Unterhalb der EU-Schwellenwerte gelten weder die EU-Vergaberichtlinien, noch die §§ 97 ff GWB, weshalb ein Primärrechtschutz im Rahmen des sogenannten vergaberechtlichen Nachprüfungsverfahrens nicht besteht. Da jedoch auch im Unterschwellenbereich die Grundfreiheiten des europäischen Rechts gelten, gelten auch dort die Mindestanforderungen an die Transparenz des Verfahrens und der Gleichbehandlung der Bieter. (EuGH Urteil vom 20.05.2010- T -258/06)
Schließlich ergibt sich dies aus dem Gleichbehandlungsgrundsatz gem. Art. GG und dem Transparenzgebot (BVerfG Urteil vom 13.06.2006 - 1 BvR 1160/03)
Damit ist allerdings zugleich definiert, welche Anforderungen an die Qualität von Verstößen zu stellen sind.
Nicht jeder Verstoß, der oberhalb der Schwellenwerte einem Vergabenachprüfungsverfahren unterliegen könnte, ist geeignet die Zivilgerichte im Wege einstweiligen Rechtschutzes unterhalb der Schwellenwerte mit Erfolg zu beschäftigen.
Zu Recht wird daher das Vorliegen von Willkür sowie eines bewusst diskriminierenden Verhaltens des Auftraggebers oder das Fehlen eines sachlichen Grundes für die Ungleichbehandlung eines Bieters vorausgesetzt. (OLG Hamm Urteil vom 12.02.2008 - 4 U 190/07)
In letzter Zeit scheint sich jedoch verstärkt die Auffassung des OLG Düsseldorf durch zu setzten, wonach grundsätzlich jeder Verstoß einen Unterlassungsanspruch des Betroffenen Bieters aus §§ 241 Abs. 1, 311 Abs. 2 BGB auslöse. (OLG Düsseldorf 13.01.2010- 27 U 1/09).
Auf dieser Linie liegt nunmehr auch eine Entscheidung des OLG Saarbrücken, wonach ein Bieter im vergaberechtlichen Unterschwellenbereich im Wege des Primärrechtschutzes die Unterlassung der Zuschlagserteilung gem. §§ 241 Abs. 2, 311 Abs. 2 Nr. 2, 280 Abs. 1 i. V. m. 1004 Abs. 1 BGB analog verlangen kann, sodass die gerichtliche Prüfung nicht auf eine bloße Willkürkontrolle beschränkt ist. (OLG Saarbrücken Urteil vom 13.06.2012 - 1 U 357/11)
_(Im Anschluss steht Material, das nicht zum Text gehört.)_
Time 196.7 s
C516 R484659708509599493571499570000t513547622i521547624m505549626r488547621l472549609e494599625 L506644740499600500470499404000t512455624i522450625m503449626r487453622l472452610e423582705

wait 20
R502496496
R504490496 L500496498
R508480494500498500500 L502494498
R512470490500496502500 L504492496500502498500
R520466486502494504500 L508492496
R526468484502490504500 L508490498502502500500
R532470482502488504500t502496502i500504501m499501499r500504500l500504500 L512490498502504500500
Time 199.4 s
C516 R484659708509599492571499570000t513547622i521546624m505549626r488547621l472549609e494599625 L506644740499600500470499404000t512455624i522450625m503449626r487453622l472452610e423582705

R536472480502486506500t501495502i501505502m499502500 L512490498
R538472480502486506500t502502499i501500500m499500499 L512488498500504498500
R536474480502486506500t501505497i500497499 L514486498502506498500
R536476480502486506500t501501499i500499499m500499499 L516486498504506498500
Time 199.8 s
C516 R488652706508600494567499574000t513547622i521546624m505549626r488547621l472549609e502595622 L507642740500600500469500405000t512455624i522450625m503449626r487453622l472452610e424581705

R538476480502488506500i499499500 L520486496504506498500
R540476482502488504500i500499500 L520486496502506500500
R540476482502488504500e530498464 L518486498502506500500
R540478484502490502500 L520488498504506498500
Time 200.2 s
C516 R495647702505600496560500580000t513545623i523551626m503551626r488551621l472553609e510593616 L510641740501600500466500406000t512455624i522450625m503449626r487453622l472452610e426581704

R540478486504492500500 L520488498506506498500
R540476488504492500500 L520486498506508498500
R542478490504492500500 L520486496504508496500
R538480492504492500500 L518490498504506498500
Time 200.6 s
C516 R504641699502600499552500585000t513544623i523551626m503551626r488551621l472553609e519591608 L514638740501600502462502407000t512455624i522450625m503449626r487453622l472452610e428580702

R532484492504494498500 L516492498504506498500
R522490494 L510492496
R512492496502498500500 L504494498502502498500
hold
Sollte sich die vom OLG Düsseldorf vorgegebene Linie durchsetzen, was angesichts der Bedeutung des OLG Düsseldorf nicht unwahrscheinlich ist (Zuständigkeit VK-Bund) so wäre es allerdings nur konsequent, wenn die obergerichtliche Rechtsprechung auch einem entsprechenden Akteneinsichtsrecht das Wort reden würde, denn ohne Akteneinsicht lässt sich ein Verstoß regelmäßig nicht begründen.
Hier geht die Rechtsprechung jedoch in die genau entgegengesetzte Richtung.